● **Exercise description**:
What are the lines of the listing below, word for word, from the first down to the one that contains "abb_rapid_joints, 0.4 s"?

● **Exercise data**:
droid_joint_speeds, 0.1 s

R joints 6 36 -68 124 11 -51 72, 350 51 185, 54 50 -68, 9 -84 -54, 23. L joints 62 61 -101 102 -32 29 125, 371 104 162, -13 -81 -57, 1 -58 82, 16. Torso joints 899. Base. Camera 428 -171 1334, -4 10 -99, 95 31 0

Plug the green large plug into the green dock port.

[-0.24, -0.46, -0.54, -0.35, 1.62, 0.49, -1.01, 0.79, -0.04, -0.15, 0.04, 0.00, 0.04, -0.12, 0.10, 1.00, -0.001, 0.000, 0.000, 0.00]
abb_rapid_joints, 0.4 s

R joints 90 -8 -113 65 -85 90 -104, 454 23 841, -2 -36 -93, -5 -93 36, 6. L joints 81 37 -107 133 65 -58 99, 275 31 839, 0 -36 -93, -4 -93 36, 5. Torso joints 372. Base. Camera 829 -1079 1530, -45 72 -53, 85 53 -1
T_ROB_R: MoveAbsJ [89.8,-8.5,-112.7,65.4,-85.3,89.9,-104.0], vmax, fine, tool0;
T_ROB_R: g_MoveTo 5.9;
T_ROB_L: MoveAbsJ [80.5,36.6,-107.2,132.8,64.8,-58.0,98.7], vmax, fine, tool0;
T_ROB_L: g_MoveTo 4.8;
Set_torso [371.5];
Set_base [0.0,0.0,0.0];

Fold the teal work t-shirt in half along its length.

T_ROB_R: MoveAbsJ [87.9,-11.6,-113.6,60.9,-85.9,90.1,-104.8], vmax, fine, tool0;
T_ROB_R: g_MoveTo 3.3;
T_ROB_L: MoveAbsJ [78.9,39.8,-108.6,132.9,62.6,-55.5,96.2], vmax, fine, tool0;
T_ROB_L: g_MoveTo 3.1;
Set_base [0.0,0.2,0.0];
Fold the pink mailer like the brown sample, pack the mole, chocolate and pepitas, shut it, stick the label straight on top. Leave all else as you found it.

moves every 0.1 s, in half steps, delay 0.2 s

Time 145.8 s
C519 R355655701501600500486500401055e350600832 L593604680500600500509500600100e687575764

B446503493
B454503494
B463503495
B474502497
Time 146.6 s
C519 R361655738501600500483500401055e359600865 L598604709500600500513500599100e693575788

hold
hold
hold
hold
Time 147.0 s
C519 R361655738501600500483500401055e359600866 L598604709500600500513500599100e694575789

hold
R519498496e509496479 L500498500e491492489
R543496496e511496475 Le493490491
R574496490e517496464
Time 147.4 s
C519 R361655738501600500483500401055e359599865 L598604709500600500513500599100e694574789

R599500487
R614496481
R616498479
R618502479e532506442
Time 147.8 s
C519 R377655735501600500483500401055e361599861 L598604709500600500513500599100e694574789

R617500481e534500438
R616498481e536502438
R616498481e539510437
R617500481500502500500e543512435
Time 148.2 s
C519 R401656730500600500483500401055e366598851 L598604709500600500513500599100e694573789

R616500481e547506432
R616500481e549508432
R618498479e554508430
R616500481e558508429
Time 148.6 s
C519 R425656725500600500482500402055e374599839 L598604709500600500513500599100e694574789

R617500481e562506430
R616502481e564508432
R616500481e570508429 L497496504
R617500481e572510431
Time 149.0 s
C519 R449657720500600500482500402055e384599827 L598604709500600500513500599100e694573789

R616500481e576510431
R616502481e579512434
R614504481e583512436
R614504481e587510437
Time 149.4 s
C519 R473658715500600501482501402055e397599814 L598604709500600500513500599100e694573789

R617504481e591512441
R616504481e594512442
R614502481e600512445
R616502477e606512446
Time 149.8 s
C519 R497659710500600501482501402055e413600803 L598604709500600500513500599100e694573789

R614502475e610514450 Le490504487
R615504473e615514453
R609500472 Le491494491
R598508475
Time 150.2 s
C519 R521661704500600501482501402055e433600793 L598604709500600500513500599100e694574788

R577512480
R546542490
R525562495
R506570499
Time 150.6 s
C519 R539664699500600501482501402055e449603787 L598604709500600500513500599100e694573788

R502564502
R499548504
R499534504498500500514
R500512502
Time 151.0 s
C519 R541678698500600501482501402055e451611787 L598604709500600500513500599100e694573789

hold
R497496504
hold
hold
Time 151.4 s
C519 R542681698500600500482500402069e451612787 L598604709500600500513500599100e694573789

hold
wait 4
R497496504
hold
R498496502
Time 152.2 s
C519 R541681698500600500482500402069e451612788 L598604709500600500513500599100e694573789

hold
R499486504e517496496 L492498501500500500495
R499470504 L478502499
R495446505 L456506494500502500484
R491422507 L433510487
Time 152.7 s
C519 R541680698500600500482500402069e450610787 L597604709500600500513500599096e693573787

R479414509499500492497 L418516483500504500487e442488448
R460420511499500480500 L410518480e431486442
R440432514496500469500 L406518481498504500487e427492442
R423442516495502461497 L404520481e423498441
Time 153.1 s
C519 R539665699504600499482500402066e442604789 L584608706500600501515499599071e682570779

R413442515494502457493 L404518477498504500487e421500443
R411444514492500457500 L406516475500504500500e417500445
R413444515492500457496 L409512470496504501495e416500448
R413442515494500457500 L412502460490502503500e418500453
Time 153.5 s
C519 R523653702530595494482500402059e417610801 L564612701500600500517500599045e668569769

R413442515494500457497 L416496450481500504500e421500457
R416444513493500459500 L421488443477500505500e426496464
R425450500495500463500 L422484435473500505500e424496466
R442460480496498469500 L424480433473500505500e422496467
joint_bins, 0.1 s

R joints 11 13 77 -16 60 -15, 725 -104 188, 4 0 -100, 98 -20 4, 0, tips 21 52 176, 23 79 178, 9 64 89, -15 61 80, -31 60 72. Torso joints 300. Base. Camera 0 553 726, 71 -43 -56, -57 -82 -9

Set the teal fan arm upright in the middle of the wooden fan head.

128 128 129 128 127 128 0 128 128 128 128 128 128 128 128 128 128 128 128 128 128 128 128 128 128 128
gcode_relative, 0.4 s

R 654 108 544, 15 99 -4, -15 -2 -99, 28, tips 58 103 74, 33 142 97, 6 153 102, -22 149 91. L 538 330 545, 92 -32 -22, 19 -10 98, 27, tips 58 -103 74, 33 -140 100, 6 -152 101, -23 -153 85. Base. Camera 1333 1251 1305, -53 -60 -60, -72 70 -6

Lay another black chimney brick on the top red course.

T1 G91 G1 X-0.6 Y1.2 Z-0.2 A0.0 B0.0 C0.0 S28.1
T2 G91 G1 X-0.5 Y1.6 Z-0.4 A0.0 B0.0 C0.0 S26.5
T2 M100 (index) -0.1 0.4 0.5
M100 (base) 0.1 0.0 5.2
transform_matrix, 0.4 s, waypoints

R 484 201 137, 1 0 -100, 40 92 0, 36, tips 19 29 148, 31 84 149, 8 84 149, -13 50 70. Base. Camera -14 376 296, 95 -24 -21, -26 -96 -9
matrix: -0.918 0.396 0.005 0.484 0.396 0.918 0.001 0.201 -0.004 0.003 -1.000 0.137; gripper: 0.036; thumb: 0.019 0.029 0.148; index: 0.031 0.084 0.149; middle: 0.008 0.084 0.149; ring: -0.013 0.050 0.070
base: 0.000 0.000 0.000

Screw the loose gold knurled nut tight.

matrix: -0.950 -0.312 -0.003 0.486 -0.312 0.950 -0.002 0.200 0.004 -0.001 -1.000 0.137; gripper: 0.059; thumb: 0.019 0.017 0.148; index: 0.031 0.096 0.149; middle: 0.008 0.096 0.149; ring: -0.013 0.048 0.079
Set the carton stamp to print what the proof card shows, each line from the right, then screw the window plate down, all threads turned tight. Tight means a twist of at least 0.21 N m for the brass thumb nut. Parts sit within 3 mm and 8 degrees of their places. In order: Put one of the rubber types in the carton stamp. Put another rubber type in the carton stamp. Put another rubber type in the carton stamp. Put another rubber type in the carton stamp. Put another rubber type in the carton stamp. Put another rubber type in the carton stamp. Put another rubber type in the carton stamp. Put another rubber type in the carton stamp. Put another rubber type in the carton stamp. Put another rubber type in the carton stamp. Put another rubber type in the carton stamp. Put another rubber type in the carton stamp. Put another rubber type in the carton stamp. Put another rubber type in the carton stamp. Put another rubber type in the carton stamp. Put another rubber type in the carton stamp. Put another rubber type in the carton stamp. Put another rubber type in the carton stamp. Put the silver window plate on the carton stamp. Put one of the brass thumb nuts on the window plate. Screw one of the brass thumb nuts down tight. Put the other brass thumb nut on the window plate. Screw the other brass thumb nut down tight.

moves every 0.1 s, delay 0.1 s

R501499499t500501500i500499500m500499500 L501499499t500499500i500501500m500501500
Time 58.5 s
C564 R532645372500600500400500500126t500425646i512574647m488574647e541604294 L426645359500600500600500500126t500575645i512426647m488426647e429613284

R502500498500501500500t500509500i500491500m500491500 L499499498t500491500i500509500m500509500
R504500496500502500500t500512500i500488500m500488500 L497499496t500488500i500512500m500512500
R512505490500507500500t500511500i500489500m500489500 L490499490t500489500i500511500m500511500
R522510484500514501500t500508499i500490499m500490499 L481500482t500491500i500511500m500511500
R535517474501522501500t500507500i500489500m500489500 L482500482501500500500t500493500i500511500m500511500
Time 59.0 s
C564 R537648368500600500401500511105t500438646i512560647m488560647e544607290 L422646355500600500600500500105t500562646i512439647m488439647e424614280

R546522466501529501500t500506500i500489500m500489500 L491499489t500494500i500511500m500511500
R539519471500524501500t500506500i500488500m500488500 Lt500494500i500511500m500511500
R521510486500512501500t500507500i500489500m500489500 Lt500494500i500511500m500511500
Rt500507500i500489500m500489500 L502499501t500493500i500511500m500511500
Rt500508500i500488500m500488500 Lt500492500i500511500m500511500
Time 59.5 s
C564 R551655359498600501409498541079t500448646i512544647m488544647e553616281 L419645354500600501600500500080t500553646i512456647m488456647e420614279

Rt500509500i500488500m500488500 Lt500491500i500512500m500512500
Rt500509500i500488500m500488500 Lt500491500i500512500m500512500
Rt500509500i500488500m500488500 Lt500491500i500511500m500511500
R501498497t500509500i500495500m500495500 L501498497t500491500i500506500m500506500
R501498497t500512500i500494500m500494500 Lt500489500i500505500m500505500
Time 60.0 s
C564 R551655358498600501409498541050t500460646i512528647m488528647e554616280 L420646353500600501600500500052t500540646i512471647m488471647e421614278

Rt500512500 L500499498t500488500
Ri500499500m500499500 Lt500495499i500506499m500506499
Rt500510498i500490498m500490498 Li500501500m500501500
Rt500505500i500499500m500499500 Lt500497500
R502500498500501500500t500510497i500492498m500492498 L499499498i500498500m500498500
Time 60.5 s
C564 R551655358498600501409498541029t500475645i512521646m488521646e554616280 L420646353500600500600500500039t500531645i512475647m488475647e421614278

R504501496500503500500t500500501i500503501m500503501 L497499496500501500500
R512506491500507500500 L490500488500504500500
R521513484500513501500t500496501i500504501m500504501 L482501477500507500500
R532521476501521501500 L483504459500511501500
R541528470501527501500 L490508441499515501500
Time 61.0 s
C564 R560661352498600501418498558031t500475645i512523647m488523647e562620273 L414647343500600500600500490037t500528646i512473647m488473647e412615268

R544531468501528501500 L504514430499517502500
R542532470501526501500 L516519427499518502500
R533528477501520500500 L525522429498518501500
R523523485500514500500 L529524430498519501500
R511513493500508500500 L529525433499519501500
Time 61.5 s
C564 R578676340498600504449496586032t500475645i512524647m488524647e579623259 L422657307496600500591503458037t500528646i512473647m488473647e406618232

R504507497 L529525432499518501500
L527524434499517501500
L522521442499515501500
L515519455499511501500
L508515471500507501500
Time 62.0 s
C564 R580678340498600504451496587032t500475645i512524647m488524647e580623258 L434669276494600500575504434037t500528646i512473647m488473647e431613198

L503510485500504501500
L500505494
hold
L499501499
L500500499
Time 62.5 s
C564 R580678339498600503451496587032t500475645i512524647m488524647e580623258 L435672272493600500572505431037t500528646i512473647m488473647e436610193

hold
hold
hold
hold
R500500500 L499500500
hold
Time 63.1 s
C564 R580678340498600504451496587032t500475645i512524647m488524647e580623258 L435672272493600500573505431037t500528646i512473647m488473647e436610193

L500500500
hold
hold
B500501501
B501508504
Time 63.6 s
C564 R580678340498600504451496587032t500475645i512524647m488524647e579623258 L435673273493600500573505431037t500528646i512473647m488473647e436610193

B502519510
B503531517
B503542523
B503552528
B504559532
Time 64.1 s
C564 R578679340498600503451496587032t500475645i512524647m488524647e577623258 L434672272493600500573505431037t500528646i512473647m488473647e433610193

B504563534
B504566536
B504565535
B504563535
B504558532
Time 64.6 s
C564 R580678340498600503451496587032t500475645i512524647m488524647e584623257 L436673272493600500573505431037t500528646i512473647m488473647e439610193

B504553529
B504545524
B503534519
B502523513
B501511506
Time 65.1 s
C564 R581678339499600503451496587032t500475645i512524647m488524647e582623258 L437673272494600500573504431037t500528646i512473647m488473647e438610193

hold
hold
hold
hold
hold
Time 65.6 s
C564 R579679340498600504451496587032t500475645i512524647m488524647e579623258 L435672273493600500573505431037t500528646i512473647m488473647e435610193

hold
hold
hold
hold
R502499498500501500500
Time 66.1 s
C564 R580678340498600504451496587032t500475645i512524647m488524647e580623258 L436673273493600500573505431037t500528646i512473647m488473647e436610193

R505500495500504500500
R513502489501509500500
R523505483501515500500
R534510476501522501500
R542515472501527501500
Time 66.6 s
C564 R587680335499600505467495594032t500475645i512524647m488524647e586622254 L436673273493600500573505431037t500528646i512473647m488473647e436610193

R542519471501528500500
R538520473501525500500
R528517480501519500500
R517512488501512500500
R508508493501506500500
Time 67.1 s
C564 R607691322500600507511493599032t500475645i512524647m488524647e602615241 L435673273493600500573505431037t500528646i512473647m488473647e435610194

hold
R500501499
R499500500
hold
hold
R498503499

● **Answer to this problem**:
droid_joint_speeds, 0.1 s

R joints 6 36 -68 124 11 -51 72, 350 51 185, 54 50 -68, 9 -84 -54, 23. L joints 62 61 -101 102 -32 29 125, 371 104 162, -13 -81 -57, 1 -58 82, 16. Torso joints 899. Base. Camera 428 -171 1334, -4 10 -99, 95 31 0

Plug the green large plug into the green dock port.

[-0.24, -0.46, -0.54, -0.35, 1.62, 0.49, -1.01, 0.79, -0.04, -0.15, 0.04, 0.00, 0.04, -0.12, 0.10, 1.00, -0.001, 0.000, 0.000, 0.00]
abb_rapid_joints, 0.4 s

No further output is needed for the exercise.